What utter horsepucky. Marco is more of a flimflam artist than GWBush but alas less of one than Ted Cruz. David Brooks is a hack without any real interest in informing his readership.

From here:

[sup]1[/sup] See Krukones (1984) and Fishel (1985) cited here.

Oh? He’s a partisan asshole. On MLK Day he posted a column praising Martin Luther King for 2 paragraphs, then spent two paragraphs explaining why MLK supporters should vote for the assholes. He jumped on Clinton with both fists for Monica-gate, but when GWB came under criticism for starting a criminally stupid war, he denounced that criticism as partisan … and said he “now regretted” his own criticism of Clinton.

I agree it would be nice to have commentators who are non-partisan intellectuals. Brooks fails strongly on both counts.

PS: When I explained upthread why I prefer a “bombastic oaf” like Krauthammer over a “pretentious twit” like Brooks, I did not intend that as a ringing endorsement of Krauthammer! :smack: I do recall a non-political column Krauthammer wrote two decades ago that I agreed with. If I’ve read more than a snippet of any Krauthammer column since, it was accidental.

Graphical presentation of tax plans of Bush, Trump and Rubio. This is the sort of article you write when you care about informing your readers.

Remember though according to David Brooks, “At this stage it’s probably not sensible to get too worked up about the details of any candidate’s plans. They are all wildly unaffordable.”

Ah but some are more unaffordable than others.

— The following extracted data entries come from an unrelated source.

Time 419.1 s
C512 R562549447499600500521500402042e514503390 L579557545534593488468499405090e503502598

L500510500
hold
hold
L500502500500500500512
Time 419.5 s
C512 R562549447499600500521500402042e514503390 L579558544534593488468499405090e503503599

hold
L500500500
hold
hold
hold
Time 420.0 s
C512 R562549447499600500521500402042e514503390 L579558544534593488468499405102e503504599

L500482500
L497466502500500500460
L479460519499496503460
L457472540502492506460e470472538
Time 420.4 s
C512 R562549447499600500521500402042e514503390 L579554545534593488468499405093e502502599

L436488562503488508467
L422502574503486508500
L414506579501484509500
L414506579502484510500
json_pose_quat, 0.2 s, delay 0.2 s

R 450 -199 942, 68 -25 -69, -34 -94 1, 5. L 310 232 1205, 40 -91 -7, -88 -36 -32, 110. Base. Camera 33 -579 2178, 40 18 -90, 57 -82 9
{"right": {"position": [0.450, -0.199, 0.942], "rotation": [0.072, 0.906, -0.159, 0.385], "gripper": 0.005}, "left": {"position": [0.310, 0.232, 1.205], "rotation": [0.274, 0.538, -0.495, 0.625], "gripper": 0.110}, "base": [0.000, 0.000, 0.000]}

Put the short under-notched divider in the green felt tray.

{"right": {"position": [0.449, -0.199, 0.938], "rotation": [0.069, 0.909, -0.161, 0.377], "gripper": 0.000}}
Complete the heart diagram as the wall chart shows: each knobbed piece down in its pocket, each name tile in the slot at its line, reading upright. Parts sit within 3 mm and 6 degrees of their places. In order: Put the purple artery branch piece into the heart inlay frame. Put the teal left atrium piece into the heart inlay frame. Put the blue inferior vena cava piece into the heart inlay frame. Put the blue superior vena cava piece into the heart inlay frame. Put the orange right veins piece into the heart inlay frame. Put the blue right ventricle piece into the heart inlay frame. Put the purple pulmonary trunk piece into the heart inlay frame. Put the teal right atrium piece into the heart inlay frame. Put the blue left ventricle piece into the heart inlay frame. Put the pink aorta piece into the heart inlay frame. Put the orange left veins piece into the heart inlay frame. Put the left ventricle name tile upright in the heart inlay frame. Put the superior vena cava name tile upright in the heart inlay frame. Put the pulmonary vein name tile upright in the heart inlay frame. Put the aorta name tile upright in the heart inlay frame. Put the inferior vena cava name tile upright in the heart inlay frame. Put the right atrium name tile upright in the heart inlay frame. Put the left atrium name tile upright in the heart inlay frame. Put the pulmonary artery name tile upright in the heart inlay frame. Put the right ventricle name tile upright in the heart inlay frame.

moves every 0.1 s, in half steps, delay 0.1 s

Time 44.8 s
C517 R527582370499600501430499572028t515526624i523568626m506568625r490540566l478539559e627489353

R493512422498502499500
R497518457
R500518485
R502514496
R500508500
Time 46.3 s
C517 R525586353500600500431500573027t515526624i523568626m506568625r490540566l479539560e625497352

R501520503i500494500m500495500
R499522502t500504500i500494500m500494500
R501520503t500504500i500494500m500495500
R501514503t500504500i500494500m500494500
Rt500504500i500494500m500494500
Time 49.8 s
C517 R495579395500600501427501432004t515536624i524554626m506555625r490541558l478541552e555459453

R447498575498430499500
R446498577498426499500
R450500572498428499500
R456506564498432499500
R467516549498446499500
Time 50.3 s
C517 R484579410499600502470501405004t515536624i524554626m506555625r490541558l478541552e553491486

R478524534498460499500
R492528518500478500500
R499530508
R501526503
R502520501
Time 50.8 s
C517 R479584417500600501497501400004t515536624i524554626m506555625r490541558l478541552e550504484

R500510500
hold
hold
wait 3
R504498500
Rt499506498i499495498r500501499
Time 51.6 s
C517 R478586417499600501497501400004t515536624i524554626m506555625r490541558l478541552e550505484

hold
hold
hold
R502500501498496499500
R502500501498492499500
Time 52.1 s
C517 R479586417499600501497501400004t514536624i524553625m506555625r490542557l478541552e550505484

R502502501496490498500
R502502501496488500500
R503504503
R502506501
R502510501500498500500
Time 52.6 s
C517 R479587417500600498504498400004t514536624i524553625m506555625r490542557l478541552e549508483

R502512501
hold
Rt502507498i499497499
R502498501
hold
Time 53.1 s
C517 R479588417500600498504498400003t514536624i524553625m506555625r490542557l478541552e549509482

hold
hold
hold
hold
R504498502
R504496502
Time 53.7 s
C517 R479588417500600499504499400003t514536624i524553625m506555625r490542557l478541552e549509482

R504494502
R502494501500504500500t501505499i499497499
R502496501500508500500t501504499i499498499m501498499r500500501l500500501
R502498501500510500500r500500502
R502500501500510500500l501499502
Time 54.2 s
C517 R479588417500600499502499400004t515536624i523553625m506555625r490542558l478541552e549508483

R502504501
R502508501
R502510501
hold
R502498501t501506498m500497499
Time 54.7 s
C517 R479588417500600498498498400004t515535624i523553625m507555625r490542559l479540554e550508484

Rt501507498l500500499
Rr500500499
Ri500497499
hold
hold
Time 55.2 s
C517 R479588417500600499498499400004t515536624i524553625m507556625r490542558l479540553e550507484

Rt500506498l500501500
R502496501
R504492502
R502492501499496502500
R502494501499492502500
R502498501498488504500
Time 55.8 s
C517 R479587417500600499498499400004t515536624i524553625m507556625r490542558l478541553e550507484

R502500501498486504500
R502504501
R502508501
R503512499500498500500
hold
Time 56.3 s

Rubio’s for example. And how is Clinton’s plan “Wildly unaffordable?” Apparently Brooks has fully adopted modern conservative logic. It works like this:

I wish that P were true.
Therefore P is true.

Measure for Measure - thanks; that is helpful as an example. Reading some of the comments about Brooks’ statements is helpful as context.

The OP thought Brooks was truth telling, when the columnist was merely taking sides in an internecine battle. Brooks poses as the sober face of conservatism and if there are no responsible GOP Presidential candidates on offer, he will invent one. If he has to perform such literary acrobatics as saying that overall budget plans don’t matter then so be it.
[QUOTE=David Brooks]
At this stage it’s probably not sensible to get too worked up about the details of any candidate’s plans. They are all wildly unaffordable. What matters is how a candidate signals priorities.
[/QUOTE]
I say that when a third of your tax breaks are funneled to those in the top 1% (who earn $1.7 million per year on average), that’s a pretty clear signal. Brooks disagrees. How he determines how Rubio would favor one promise over another is left unstated.